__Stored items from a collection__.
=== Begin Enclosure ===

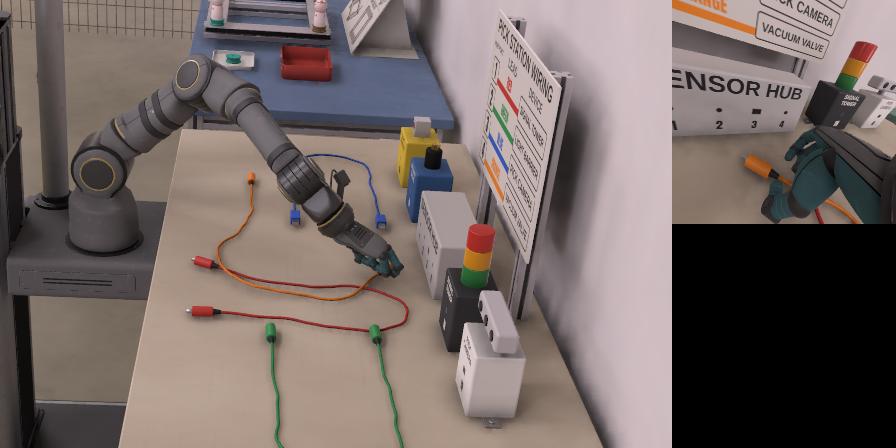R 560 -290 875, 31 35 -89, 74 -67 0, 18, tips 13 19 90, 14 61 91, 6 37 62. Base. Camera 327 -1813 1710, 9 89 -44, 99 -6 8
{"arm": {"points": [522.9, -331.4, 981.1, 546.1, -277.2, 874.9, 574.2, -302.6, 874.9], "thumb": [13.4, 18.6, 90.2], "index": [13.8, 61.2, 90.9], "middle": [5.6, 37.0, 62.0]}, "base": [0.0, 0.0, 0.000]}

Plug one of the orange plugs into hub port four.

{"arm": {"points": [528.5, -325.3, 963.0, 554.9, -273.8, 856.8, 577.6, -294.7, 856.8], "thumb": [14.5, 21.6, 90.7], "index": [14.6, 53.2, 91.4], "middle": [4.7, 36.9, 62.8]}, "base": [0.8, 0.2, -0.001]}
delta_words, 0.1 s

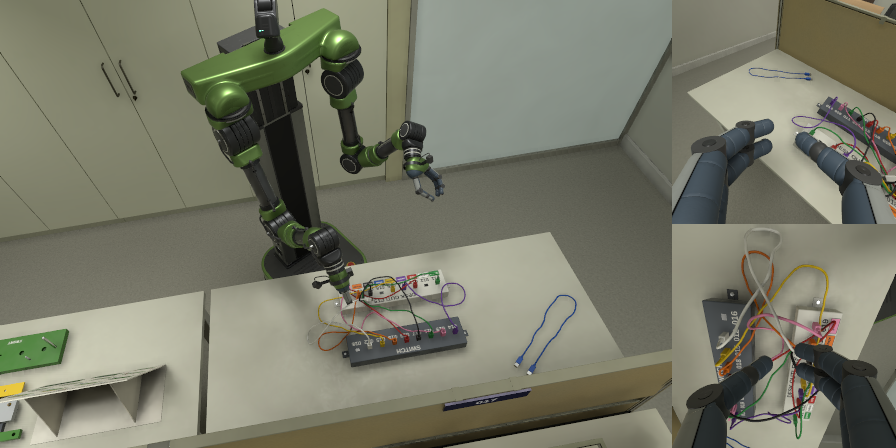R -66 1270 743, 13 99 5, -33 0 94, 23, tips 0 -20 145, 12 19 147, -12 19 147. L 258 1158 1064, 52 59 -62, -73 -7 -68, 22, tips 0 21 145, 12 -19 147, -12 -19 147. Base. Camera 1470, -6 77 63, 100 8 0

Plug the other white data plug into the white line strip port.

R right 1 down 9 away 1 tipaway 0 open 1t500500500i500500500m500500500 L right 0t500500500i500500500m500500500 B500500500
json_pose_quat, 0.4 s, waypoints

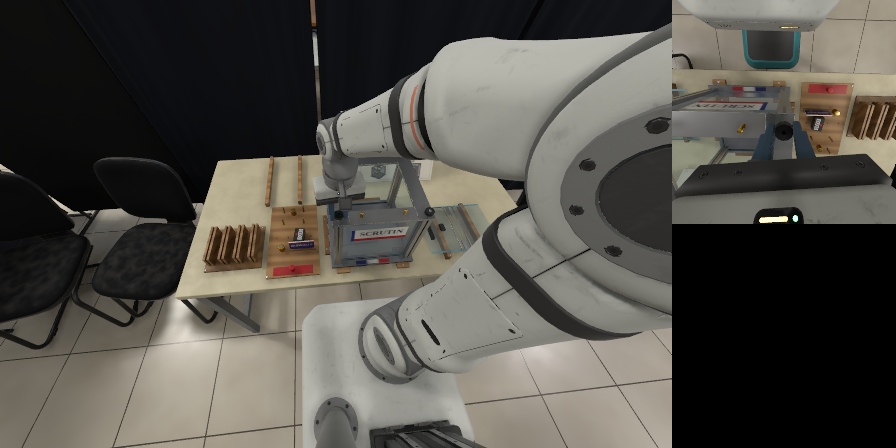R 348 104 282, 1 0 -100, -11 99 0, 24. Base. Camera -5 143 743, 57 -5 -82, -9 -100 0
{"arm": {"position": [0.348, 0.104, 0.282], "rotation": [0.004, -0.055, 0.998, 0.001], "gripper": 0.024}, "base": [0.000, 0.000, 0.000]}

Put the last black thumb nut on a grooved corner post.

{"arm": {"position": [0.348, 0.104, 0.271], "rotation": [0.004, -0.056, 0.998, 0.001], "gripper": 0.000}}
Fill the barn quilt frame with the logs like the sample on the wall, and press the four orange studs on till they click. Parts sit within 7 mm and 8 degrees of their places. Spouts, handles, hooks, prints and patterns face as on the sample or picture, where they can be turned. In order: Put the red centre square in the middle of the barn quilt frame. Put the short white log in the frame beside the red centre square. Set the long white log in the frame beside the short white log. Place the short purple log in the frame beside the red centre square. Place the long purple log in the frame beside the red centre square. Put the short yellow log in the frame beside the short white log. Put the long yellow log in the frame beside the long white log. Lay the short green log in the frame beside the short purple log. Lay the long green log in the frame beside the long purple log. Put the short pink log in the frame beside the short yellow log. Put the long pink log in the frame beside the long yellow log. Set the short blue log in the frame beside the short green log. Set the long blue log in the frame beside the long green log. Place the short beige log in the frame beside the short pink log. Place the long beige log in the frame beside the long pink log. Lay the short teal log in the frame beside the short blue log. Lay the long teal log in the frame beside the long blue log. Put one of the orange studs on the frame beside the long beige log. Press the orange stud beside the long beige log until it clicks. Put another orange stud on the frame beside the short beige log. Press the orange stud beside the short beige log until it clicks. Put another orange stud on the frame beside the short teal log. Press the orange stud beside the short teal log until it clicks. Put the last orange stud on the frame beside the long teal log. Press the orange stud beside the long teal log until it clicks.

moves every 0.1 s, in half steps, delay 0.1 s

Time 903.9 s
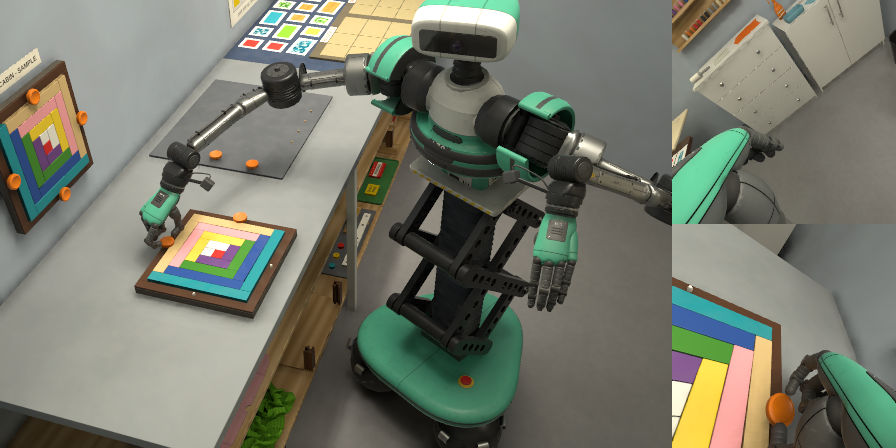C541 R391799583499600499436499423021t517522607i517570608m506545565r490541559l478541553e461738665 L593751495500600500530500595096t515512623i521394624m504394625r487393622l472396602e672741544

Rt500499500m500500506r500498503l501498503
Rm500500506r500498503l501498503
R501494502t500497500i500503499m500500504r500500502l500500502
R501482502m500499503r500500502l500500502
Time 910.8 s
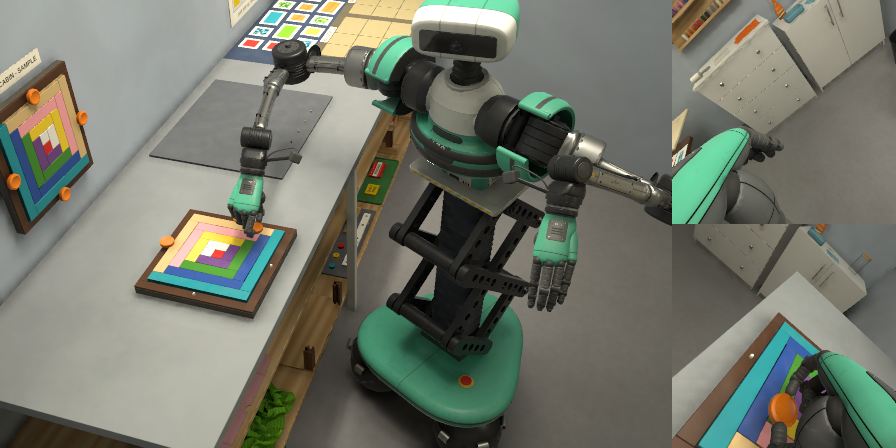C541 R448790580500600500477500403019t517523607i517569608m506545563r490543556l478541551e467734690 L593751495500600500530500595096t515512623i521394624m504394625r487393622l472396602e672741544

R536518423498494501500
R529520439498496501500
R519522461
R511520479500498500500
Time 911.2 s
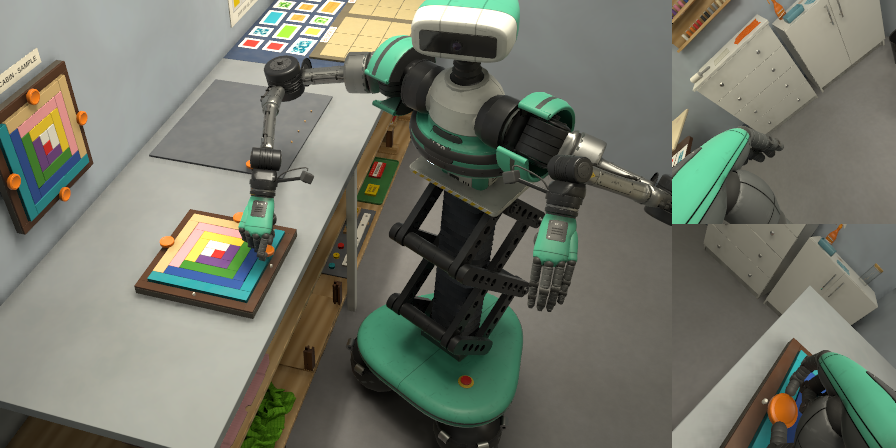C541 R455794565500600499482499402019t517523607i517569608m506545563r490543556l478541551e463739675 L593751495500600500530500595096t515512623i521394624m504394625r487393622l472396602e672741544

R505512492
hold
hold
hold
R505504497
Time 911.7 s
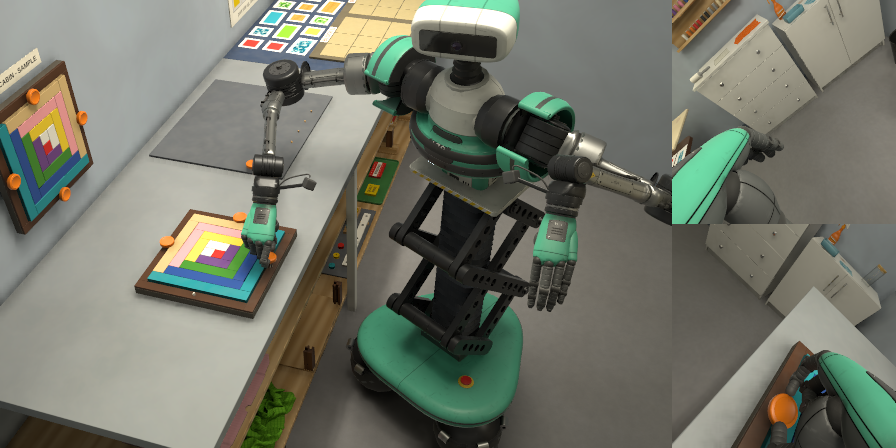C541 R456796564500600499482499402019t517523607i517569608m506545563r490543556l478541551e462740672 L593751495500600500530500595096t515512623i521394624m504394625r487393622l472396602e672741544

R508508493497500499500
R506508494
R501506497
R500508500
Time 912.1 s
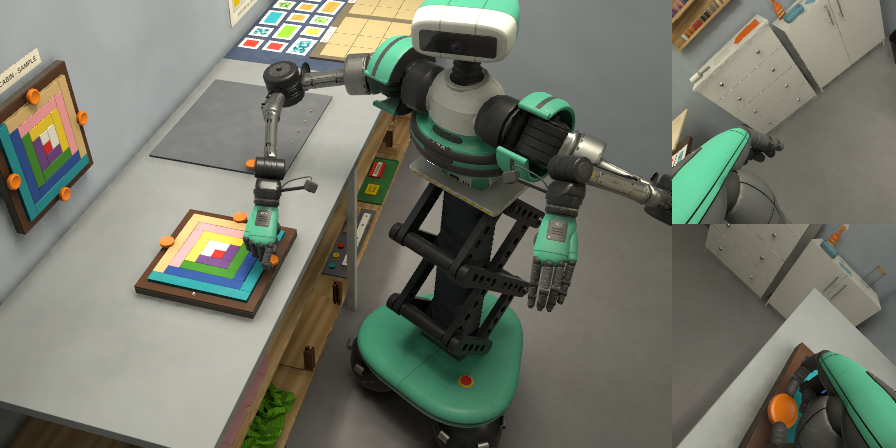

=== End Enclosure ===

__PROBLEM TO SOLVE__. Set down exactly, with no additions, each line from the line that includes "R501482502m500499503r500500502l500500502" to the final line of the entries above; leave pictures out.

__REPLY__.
R501482502m500499503r500500502l500500502
Time 910.8 s
C541 R448790580500600500477500403019t517523607i517569608m506545563r490543556l478541551e467734690 L593751495500600500530500595096t515512623i521394624m504394625r487393622l472396602e672741544

R536518423498494501500
R529520439498496501500
R519522461
R511520479500498500500
Time 911.2 s
C541 R455794565500600499482499402019t517523607i517569608m506545563r490543556l478541551e463739675 L593751495500600500530500595096t515512623i521394624m504394625r487393622l472396602e672741544

R505512492
hold
hold
hold
R505504497
Time 911.7 s
C541 R456796564500600499482499402019t517523607i517569608m506545563r490543556l478541551e462740672 L593751495500600500530500595096t515512623i521394624m504394625r487393622l472396602e672741544

R508508493497500499500
R506508494
R501506497
R500508500
Time 912.1 s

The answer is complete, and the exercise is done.